The SHS is intended to go some way at least towards replicating this situation. The senior commander (wargamer) can, of course, plan his or her strategy and, until the conflict develops, the strategic movement rule allows him or her fairly free rein over the movement of units. Once battle is joined, however, and less units are able to make strategic moves, the commanders control is restricted and increasingly dependant upon luck as represented by the order values rule, combat outcomes, and morale tests.

At a micro level, to approximate reality each individual unit would be commanded by a different wargamer whose clarity of communication and relationship with the senior commander might be somewhere along a spectrum ranging from excellent to non-existent.  Unfortunately this is not possible.
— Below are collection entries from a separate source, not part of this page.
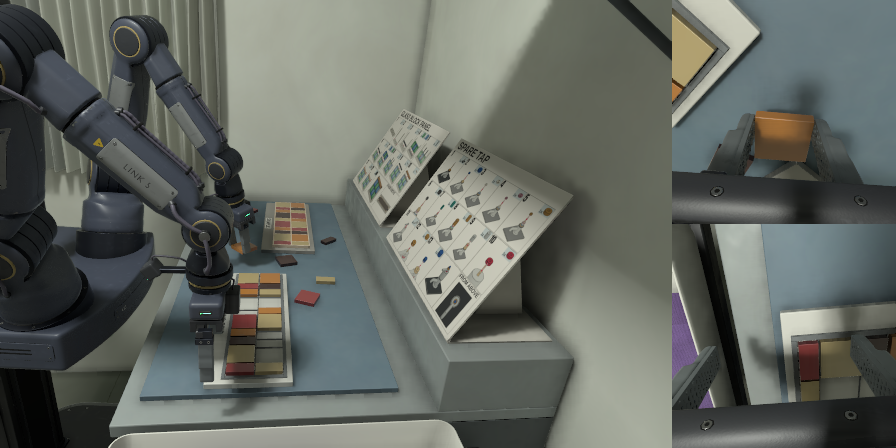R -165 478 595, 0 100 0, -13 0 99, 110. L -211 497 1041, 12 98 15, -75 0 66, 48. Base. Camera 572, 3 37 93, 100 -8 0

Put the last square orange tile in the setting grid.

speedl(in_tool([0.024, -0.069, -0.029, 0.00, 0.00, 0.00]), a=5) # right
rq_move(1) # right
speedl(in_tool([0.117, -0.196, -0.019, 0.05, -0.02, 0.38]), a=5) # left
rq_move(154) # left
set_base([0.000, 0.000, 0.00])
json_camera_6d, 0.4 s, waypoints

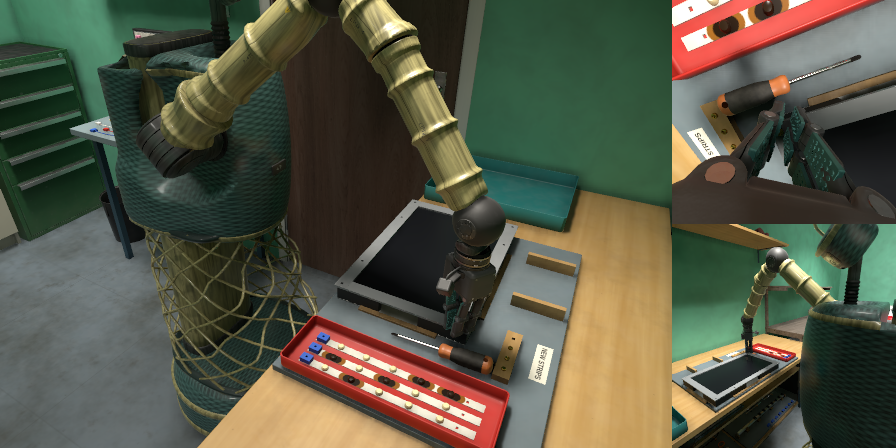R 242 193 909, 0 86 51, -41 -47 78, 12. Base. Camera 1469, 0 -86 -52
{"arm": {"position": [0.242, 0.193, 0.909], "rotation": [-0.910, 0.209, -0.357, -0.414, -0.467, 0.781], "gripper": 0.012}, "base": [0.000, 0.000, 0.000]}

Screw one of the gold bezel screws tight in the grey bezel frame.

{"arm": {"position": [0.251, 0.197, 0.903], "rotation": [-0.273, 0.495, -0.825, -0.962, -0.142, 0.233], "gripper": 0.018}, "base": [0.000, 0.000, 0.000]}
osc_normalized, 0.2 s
The nature of boardgames is such that generally the senior commander (wargamer) also takes the part of each unit commander receiving orders from himself, as it were. I hope the elements of luck mentioned above go someway to replicating the difference between what the senior commander intends to happen and what actually takes place.
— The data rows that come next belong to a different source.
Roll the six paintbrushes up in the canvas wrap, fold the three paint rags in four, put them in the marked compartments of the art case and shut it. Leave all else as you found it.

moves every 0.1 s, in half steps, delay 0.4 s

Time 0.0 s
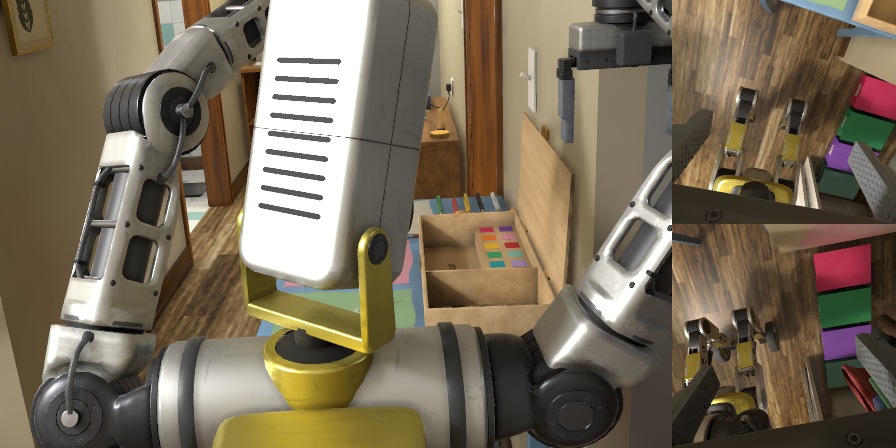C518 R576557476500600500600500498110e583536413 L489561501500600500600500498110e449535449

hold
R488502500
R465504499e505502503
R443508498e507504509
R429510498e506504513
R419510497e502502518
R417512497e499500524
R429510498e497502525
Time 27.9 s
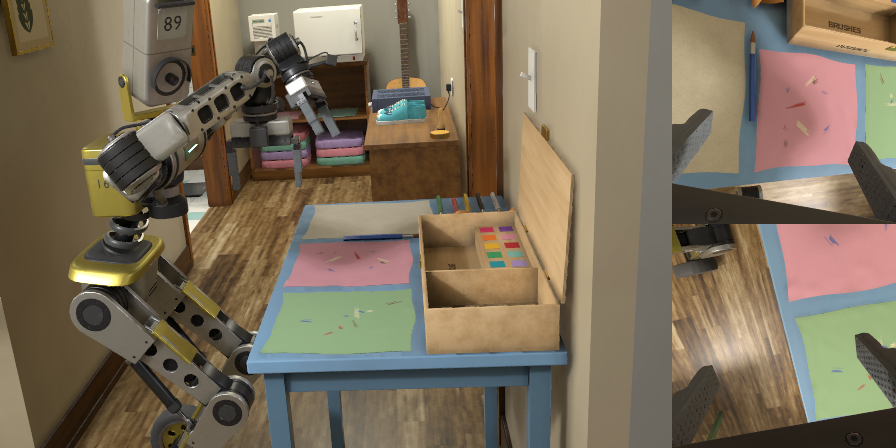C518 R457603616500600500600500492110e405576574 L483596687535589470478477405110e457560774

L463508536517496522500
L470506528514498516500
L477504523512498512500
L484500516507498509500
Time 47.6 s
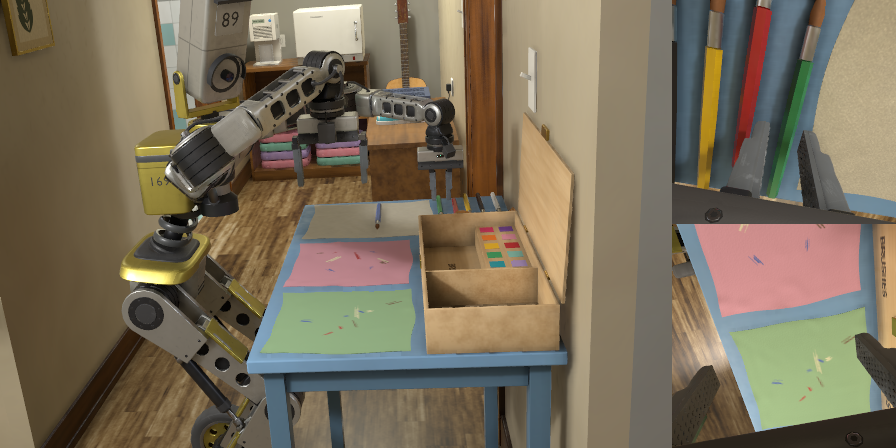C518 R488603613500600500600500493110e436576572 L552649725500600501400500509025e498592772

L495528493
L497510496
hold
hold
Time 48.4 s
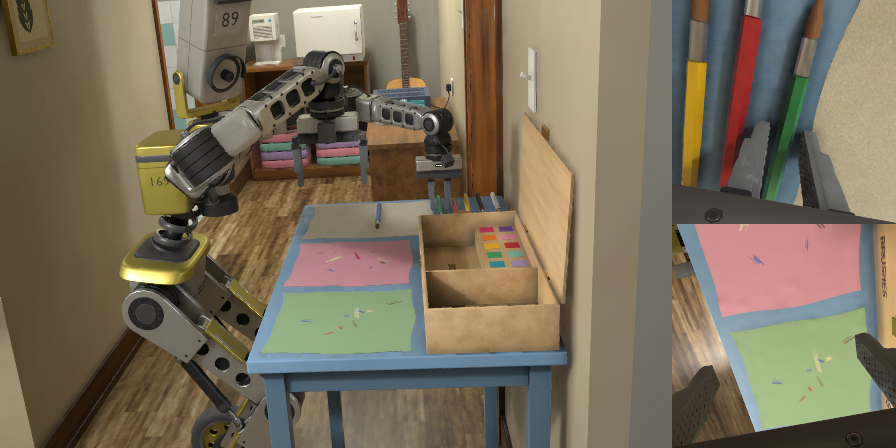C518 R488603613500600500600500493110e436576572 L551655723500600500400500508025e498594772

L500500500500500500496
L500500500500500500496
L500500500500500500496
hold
However, between the strategic planning and tactical combat there is another level to engagements which comes out clearly in the memoirs and journals of military men, but which, I feel, is absent from many games. This is the local/tactical consequence of the overarching strategy. Units do not just occupy space, they do so in a way which reflects the commanders intent. For example, if a commander's plan is to hold his left flank he might well position units there in a formation which best enables them to receive an attack. The SHS reflects this by allowing the units to be placed upon the outer hexes of the areas in question to increase their DVs. This is fine so long as the attack comes from the anticipated direction. If it doesn't and the attack comes from a different angle the (now) badly deployed defenders will be at a serious disadvantage. Also, if the commander changes his mind and decides to advance his left flank the fact that the units in question are deployed defensively will introduce an element of delay as they will need to re-organize themselves before marching off.

In a nutshell, therefore, SHS is intended to be a simple and intuitive means of replicating the essence of combat from the point of view of the supreme commander, and rewarding an approach which embodies the following elements.  

1. A reasonably straight-forward strategy with clear objectives and a generous margin for error and ill-fortune is more likely to succeed than a complex plan dependent upon choreographed maneuvers and timing. The sound positioning and decisive commitment of reserves is also important.

2. At a micro level random events play more of a part, but the commander can still influence proceedings by using wisely the limited (and uncertain) number of orders available. He or she should ensure that troops are only used in combat where they are likely achieve a specific aim consistent with the overall strategy, rather than being frittered away to no real purpose. Whilst the element of luck means that success cannot be guaranteed, as with the real thing the side which launches attacks which are well thought out, co-ordinated, and supported so that even if the objective is not attained the advancing units not left isolated and vulnerable to a stinging counter offensive, is likely to come out on top.        

3. The flexibility permitted in the deployment and demeanor of troops within areas allows strategic thinking to be reflected at the tactical level and tends to reward the commander who has the clearest idea of how an engagement is likely to develop. I think it was Frederick who described this as the key to success in battle.